Voorts is de Raad van oordeel dat voldoende aannemelijk is geworden dat appellante in de periode van 14 maart 2002 tot 6 mei 2002 werkzaamheden heeft verricht in club [naam club] en uit hoofde daarvan inkomsten heeft genoten, alsmede dat zij van deze inkomsten geen mededeling heeft gedaan aan gedaagde. De Raad verwijst in dit verband naar de door [naam eigenaar] en [vrouw eigenaar] afgelegde verklaringen, alsmede naar de door appellante afgelegde verklaring. [vrouw eigenaar] heeft op 6 mei 2002 verklaard dat appellante gedurende langere tijd twee tot drie avonden dan wel nachten per week werkzaamheden heeft verricht in de club. [naam eigenaar] heeft op 8 mei 2002 verklaard dat appellante sinds een half jaar (weer) werkzaamheden heeft verricht in de club en dat zij vanaf maart 2002 twee tot drie dagen per week werkzaam is. Vanaf 6 mei 2002 is zij niet meer werkzaam. Appellante heeft, geconfronteerd met de verklaring van [vrouw eigenaar], erkend na 14 maart 2002 nog als prostituee te hebben gewerkt in club [naam club], waarvoor zij - naar haar zeggen - in totaal € 30,-- heeft ontvangen.
Door van de werkzaamheden en de daaruit verkregen inkomsten geen melding te maken heeft appellante de op haar rustende inlichtingenverplichting geschonden. Dit brengt volgens vaste jurisprudentie van de Raad mee dat het aan haar is om aan de hand van concrete en verifieerbare gegevens aan te tonen dan wel aannemelijk te maken dat, als zij die verplichting destijds wel naar behoren zou zijn nagekomen, aan haar over het betreffende tijdvak volledige althans aanvullende bijstand zou zijn verleend. Naar het oordeel van de Raad is appellante daarin niet geslaagd. Appellante heeft nagelaten gedaagde door middel van concrete verifieerbare gegevens inzicht te geven in de omvang van de door haar verrichte werkzaamheden en de hiermee verworven inkomsten. Door geen boekhouding bij te houden heeft appellante bewust het risico genomen dat de omvang van haar werkzaamheden en de hoogte van haar inkomsten achteraf niet met voldoende zekerheid kunnen worden vastgesteld. De gevolgen daarvan dienen voor haar rekening te blijven.

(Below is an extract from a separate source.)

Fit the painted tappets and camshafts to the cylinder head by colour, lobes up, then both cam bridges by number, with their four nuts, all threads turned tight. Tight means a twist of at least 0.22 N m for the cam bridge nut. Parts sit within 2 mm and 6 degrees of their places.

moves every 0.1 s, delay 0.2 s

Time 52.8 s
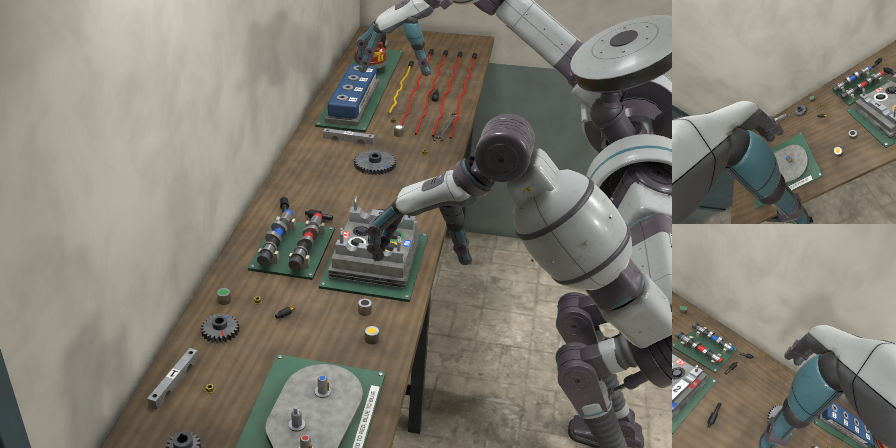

Ook de grief van appellante dat, gelet op de contacten met de betrokken bijstandsmaatschappelijk werker, moet worden aangenomen dat gedaagde wist dat appellante weer aan het werk zou gaan, treft geen doel. Daarmee was appellante immers niet ontslagen van de verplichting om gedaagde omtrent de omvang van de werkzaamheden en de hoogte van de inkomsten te informeren.
De Raad is, gelet op het voorgaande, van oordeel dat tengevolge van de schending van de inlichtingenverplichting niet meer kan worden vastgesteld of appellante in de periode van 14 maart 2002 tot 6 mei 2002 verkeerde in omstandigheden als bedoeld in artikel 7, eerste lid, van de Abw, zodat gedaagde terecht tot afwijzing van de aanvraag om een bijstandsuitkering over die periode is overgegaan.
De aangevallen uitspraak komt derhalve voor bevestiging in aanmerking.
De Raad ziet ten slotte geen aanleiding voor een veroordeling in de proceskosten.
De Centrale Raad van Beroep;
Bevestigt de aangevallen uitspraak.
Aldus gewezen door mr. C. van Viegen als voorzitter en mr. A.B.J. van der Ham en mr. J.J.A. Kooijman als leden, in tegenwoordigheid van R.C. Visser als griffier, en uitgesproken in het openbaar op 13 september 2005.